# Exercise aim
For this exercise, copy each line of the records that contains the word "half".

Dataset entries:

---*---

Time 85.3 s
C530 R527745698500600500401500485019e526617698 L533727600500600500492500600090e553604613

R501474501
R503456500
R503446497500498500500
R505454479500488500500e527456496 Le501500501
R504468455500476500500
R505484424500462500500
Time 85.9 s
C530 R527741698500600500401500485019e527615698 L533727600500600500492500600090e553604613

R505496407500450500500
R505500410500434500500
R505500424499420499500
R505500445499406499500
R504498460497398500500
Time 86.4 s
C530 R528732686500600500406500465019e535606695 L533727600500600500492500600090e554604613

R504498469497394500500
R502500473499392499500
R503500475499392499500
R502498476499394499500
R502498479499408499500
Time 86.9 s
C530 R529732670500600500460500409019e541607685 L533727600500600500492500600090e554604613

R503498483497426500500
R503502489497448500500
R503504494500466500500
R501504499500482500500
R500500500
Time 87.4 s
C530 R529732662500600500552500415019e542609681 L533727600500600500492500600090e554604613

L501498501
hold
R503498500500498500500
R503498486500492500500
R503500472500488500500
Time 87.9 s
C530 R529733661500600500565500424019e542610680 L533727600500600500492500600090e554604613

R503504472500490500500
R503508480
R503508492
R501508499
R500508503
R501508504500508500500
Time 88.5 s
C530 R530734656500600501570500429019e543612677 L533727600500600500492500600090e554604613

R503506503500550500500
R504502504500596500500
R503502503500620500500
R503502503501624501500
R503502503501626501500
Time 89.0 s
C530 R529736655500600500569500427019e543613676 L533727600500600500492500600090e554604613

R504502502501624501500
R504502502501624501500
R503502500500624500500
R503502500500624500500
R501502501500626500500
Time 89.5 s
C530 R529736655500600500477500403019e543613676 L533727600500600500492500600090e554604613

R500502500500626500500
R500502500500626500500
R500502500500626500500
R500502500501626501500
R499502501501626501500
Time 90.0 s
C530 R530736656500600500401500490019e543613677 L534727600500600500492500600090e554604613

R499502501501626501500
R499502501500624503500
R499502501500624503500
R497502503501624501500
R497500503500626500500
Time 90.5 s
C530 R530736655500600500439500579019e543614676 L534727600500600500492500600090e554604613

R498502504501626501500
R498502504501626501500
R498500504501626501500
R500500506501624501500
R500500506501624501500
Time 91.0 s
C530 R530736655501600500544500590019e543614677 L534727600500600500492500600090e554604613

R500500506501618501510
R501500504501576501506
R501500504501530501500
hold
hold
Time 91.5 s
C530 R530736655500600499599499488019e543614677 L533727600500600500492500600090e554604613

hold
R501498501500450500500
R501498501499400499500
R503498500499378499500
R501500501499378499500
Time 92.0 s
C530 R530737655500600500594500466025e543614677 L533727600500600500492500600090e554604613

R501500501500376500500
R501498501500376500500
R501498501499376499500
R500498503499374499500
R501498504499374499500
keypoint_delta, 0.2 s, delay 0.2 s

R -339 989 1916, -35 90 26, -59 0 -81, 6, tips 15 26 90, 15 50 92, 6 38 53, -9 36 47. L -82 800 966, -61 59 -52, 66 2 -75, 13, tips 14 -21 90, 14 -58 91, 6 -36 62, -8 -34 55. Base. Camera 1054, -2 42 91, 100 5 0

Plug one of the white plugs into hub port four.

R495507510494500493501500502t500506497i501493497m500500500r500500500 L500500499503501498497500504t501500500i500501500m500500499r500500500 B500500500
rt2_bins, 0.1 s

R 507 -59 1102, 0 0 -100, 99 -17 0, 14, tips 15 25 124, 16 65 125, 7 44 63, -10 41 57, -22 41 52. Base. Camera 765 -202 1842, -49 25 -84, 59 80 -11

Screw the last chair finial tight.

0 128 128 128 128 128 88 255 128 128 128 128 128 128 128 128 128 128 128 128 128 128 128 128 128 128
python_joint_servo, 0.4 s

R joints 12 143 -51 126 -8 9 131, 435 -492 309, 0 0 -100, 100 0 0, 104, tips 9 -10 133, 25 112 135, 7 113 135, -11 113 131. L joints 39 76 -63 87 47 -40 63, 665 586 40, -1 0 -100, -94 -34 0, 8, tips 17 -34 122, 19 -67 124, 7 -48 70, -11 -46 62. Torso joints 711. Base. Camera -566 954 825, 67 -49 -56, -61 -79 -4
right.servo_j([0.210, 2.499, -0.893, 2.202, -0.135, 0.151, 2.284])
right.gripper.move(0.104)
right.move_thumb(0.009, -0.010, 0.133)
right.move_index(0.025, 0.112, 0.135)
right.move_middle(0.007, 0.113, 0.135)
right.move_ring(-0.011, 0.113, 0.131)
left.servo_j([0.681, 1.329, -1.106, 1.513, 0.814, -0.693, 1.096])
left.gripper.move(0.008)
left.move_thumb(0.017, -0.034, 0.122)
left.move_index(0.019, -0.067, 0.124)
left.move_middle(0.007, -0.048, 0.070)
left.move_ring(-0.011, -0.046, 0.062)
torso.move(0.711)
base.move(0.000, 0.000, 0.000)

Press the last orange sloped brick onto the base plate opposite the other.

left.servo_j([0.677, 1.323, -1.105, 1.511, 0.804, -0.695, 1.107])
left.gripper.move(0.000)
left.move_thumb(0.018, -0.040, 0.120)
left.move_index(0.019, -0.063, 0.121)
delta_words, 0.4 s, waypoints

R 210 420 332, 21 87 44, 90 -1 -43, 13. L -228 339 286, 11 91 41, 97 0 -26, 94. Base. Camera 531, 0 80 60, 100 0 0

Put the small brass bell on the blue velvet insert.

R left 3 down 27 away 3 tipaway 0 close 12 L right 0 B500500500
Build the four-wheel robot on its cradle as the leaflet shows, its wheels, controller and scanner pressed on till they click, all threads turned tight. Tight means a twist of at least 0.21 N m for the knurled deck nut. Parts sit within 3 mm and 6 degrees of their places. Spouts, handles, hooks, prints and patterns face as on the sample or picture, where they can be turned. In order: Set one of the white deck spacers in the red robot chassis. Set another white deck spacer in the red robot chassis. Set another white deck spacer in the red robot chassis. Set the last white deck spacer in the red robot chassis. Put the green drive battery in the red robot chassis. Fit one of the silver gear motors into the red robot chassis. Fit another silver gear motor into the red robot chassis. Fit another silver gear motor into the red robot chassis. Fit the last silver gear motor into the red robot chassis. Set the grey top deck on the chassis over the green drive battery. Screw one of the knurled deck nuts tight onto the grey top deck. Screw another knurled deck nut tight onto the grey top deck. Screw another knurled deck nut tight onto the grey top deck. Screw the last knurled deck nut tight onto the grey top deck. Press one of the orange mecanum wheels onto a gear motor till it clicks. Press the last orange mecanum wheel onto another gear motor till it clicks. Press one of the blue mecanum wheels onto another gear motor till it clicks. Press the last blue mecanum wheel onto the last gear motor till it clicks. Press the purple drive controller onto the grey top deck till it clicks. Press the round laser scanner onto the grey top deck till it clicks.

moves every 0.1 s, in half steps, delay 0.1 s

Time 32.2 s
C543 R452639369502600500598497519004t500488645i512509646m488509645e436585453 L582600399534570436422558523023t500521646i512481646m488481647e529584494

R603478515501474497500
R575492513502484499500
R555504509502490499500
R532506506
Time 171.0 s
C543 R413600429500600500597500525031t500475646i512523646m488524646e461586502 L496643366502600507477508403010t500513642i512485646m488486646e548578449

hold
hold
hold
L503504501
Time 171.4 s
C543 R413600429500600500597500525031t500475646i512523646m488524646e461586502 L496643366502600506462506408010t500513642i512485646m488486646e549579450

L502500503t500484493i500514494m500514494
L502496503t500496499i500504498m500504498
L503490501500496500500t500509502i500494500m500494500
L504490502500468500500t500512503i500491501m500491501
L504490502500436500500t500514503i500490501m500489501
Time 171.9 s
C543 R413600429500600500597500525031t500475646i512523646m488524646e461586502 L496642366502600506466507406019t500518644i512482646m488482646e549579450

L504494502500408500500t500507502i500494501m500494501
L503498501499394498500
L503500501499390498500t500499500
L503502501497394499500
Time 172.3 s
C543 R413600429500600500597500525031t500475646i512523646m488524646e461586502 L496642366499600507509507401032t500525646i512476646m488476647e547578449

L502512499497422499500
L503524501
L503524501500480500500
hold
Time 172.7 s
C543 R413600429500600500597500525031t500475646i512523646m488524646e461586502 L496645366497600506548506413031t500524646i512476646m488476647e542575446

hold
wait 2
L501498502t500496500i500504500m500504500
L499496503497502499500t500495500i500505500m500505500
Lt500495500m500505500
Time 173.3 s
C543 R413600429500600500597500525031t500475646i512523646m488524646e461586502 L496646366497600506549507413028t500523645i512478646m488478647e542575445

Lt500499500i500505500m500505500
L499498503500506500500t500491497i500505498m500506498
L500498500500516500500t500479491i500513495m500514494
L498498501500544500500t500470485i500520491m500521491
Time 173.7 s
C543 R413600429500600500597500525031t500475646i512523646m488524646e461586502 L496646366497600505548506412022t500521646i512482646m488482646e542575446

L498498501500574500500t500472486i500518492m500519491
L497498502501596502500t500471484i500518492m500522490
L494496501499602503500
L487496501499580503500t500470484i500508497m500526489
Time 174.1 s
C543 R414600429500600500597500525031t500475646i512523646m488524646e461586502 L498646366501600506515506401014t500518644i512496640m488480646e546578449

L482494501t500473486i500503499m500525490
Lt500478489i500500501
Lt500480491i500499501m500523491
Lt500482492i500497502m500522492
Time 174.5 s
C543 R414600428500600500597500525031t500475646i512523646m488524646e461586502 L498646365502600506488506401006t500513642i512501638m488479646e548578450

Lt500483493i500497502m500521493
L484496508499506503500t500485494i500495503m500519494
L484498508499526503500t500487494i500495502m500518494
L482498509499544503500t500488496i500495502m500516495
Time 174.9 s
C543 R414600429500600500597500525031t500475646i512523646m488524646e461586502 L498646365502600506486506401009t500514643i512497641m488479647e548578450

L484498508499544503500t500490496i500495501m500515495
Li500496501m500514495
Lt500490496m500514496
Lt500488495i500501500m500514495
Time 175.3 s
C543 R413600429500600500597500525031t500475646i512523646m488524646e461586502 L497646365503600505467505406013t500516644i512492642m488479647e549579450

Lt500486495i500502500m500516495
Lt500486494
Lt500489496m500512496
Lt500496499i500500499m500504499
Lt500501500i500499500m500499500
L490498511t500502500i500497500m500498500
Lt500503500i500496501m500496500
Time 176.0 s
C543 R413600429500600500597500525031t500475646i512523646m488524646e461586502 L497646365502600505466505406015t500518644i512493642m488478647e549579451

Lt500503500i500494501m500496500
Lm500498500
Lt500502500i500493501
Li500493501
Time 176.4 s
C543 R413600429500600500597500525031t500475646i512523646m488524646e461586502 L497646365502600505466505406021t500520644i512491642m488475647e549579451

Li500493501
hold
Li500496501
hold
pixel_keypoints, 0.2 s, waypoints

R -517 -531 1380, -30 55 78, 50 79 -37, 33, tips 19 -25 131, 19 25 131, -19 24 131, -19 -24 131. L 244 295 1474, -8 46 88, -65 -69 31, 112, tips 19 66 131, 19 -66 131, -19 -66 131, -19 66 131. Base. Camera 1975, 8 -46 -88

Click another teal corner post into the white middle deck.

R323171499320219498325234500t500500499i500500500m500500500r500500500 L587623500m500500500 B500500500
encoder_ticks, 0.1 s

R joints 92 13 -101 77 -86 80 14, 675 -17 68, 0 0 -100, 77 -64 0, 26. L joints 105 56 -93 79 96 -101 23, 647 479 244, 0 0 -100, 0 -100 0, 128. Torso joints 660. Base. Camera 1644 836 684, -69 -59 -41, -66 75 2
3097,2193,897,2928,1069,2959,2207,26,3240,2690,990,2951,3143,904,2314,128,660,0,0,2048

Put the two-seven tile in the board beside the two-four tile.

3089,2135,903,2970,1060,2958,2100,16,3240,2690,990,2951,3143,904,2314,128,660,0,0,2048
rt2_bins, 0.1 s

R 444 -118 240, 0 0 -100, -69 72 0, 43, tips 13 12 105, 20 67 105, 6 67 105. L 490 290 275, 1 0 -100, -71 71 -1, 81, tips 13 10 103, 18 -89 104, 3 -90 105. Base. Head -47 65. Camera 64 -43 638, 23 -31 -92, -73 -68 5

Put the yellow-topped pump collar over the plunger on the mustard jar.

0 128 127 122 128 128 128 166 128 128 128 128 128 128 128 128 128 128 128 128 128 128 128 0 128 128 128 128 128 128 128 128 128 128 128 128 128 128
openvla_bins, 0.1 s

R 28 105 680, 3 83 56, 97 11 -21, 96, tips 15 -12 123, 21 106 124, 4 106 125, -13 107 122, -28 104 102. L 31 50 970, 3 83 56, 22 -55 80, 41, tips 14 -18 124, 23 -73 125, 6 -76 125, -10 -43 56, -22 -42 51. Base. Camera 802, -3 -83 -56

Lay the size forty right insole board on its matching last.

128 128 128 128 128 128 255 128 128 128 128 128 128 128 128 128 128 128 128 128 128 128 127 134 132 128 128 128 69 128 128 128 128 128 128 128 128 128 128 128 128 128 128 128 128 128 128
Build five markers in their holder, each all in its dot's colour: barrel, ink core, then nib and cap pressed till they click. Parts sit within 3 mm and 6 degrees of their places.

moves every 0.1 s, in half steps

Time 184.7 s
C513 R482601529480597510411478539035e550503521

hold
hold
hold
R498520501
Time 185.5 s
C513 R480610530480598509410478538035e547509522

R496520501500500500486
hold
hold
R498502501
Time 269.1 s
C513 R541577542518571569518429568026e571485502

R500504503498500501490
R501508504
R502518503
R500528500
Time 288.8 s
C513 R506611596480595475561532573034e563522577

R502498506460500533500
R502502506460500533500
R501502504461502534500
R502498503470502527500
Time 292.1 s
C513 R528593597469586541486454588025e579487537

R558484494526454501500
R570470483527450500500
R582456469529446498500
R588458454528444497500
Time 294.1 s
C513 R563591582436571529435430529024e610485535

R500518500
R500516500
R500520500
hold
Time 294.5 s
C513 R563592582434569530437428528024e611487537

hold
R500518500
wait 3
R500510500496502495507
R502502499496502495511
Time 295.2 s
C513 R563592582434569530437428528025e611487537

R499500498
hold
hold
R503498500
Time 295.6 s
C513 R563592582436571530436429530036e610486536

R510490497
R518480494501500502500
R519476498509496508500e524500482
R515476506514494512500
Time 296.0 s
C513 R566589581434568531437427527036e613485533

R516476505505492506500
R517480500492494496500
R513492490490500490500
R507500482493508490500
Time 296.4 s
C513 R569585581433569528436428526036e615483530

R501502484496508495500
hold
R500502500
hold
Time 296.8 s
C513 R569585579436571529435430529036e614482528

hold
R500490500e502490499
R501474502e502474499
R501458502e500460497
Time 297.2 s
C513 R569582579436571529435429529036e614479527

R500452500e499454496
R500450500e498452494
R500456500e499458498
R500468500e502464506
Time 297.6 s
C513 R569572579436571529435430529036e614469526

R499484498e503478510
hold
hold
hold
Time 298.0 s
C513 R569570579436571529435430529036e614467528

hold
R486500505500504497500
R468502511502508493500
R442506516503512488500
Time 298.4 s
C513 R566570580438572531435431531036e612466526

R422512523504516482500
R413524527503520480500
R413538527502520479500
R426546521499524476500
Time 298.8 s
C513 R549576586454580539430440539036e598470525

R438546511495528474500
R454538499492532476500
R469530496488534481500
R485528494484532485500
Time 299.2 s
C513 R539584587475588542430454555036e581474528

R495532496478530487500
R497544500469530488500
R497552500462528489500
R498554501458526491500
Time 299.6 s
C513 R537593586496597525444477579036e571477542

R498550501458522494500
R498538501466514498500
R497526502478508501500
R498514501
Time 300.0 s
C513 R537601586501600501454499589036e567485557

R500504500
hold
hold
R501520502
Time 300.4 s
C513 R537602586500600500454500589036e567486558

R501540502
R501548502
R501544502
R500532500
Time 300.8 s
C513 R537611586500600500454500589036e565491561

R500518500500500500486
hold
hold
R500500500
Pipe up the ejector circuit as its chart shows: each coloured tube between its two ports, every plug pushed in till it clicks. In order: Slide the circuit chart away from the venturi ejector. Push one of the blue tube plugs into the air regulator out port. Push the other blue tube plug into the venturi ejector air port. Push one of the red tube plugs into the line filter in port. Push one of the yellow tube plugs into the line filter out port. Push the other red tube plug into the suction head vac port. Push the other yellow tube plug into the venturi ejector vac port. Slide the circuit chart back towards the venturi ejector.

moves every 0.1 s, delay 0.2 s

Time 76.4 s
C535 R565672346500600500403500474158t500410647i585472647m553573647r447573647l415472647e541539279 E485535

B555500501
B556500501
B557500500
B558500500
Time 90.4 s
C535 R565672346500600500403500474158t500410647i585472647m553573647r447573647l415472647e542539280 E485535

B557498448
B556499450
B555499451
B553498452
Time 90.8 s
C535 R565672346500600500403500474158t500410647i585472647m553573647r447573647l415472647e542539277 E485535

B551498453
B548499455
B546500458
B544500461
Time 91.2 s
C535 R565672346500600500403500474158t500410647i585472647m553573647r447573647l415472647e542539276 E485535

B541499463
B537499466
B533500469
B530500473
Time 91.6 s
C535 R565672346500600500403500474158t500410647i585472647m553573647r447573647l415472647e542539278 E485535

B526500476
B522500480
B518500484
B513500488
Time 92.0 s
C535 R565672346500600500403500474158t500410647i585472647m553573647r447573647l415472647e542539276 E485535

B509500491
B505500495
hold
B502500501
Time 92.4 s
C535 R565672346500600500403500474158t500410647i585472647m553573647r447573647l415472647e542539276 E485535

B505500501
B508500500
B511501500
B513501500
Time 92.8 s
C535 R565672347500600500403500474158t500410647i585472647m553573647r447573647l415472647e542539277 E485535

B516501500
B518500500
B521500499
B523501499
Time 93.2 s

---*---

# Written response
moves every 0.1 s, in half steps, delay 0.1 s
moves every 0.1 s, in half steps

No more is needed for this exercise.